All these questions are essentially imponderables. Still, the very fact that they are imponderable leads to the conclusion that, in common with all scientists of great stature, the specific circumstances of Fermi’s life had an enormous impact on his scientific career. So though one doesn’t need to know much about Fermi’s personal life to study his specific scientific achievements—it is possible, for example, to read the beta decay paper without having any insight whatsoever into the circumstances of its creation—it is incorrect to conclude that an understanding of Fermi’s life is irrelevant to our understanding of his life as a scientist. It is, indeed, essential to grasp the relationship of circumstance to scientific creativity and achievement, to comprehend how history, personality, and circumstance combine to shape the development of any particular scientific achievement. In another context, the British historian of science Charles Percy (C. P.) Snow put it succinctly when he wrote, “If Fermi had been born a few years earlier, one could well imagine him discovering Rutherford’s atomic nucleus, and then developing Bohr’s theory of the hydrogen atom. If this sounds like hyperbole, anything about Fermi is likely to sound like hyperbole.” Snow was alluding to Fermi’s brilliance, but this assessment underscores the importance of circumstance in the development of a scientific career. Yes, Fermi may have discovered the atomic nucleus, he may have thought of the Bohr model of the atom, but he never had the opportunity to do so because he was born two decades too late. We are all are prisoners of the era into which we are born, scientists being no exception.

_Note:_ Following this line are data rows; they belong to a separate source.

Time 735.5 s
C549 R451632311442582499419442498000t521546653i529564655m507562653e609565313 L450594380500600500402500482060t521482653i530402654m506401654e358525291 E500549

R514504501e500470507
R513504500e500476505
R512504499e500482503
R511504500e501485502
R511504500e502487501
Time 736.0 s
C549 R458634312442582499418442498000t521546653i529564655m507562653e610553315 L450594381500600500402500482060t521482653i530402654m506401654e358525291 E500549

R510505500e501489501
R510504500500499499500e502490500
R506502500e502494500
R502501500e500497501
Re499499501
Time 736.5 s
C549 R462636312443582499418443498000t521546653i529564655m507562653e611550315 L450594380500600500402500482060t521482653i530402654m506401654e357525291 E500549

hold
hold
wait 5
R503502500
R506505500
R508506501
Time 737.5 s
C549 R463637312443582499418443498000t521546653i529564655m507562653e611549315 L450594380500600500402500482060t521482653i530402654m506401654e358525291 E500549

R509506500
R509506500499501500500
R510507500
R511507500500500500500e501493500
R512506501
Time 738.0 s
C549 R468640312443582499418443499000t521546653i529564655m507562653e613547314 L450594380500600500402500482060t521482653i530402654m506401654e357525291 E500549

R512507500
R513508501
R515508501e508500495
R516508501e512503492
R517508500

THE RECEIVED NARRATIVE OF HIS LIFE RINGS TRUE, BUT IT OBSCURES as well as illuminates. Why is there such a difference between the memories of his Italian students and those of his American students, particularly in regard to Fermi’s willingness to encourage them and to promote their careers? Why did he remain so long in Italy, working under a thuggish, essentially evil regime? Was there a part of him that grudgingly supported the fascist dictatorship? Did he really decide to come to the United States only when Mussolini promulgated the anti-Semitic laws that would have targeted his wife? Was he an enthusiastic participant in the Manhattan Project, as so many of the histories of the period suggest? Or was he perhaps somewhat reluctantly pulled along by events out of his control? In October 1949, he was an outspoken opponent of the development of the hydrogen bomb, but by the summer of 1950 he was working intensively on the project. Why? Any biographer must grapple with these questions, even if there are, in the end, no clear-cut answers.

HIS FAME DIMINISHES, EVEN AS HIS LEGACY GROWS.

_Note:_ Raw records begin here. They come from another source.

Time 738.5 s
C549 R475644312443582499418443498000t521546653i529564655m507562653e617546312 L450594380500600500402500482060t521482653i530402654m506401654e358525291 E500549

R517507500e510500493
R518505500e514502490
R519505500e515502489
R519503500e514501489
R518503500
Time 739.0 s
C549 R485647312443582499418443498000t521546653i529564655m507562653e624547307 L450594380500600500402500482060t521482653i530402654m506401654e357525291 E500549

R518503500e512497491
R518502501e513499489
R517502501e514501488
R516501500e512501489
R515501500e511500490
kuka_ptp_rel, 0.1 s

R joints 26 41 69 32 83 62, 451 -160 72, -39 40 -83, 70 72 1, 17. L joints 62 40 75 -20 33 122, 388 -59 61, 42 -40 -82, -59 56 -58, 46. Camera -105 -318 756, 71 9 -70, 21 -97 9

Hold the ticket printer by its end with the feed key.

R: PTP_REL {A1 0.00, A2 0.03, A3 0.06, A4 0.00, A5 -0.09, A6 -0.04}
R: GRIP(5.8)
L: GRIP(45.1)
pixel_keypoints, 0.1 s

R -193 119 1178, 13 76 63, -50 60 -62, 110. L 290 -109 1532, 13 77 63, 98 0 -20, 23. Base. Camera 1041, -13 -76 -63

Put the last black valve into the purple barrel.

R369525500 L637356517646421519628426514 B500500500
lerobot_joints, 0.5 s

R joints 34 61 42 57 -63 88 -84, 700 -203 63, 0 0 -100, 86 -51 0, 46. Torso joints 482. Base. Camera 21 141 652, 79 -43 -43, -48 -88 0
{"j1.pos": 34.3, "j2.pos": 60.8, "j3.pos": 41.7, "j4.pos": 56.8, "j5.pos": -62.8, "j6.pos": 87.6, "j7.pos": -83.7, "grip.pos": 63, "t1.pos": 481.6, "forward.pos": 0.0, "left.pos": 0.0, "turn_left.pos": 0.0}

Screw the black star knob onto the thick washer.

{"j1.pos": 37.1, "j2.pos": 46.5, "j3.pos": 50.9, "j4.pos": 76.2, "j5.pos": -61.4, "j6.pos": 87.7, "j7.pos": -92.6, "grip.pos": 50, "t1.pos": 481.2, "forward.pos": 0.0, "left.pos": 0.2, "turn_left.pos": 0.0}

Perhaps the most enduring of his discoveries as far as the general public is concerned are those relating to his work on the atomic bomb, for which he earned the sobriquet “father of the nuclear age.” Even this, though, raises some important questions. The history of the Manhattan Project is the history of many thousands of scientists, engineers, soldiers, and others who had a hand in bringing about the development of nuclear weapons. Where the epithet most clearly fits is in his role in the development of the first nuclear reactors, devices that demonstrated the possibility of nuclear fission chain reactions that form the basis for nuclear explosions and that served as the production engines for plutonium, the element that formed the core of one of the two atomic bombs that ended World War II. These reactors were built in great haste, under enormous pressure, largely without well-formed engineering plans. Indeed, the first one, at the University of Chicago, emerged more or less fully formed directly from Fermi’s brain. In retrospect, the amazing fact is that they worked as anticipated and that the effort was scalable to a degree that astonishes engineers even today.

His role in the development of the atomic bomb itself is more difficult to assess, being that of a highly valued adviser rather than an architect or designer. In the traditional narratives he is overshadowed by the scientific director of the project, J. Robert Oppenheimer, a physicist as different from Fermi as it is possible to be. But when in the summer of 1944 the work at Los Alamos came to a grinding halt owing to unforeseen technical problems, it was to Fermi that Oppenheimer appealed, asking him to come to the secret city on a New Mexican mesa to help inspire and lead. Fermi did so effectively and without complaint.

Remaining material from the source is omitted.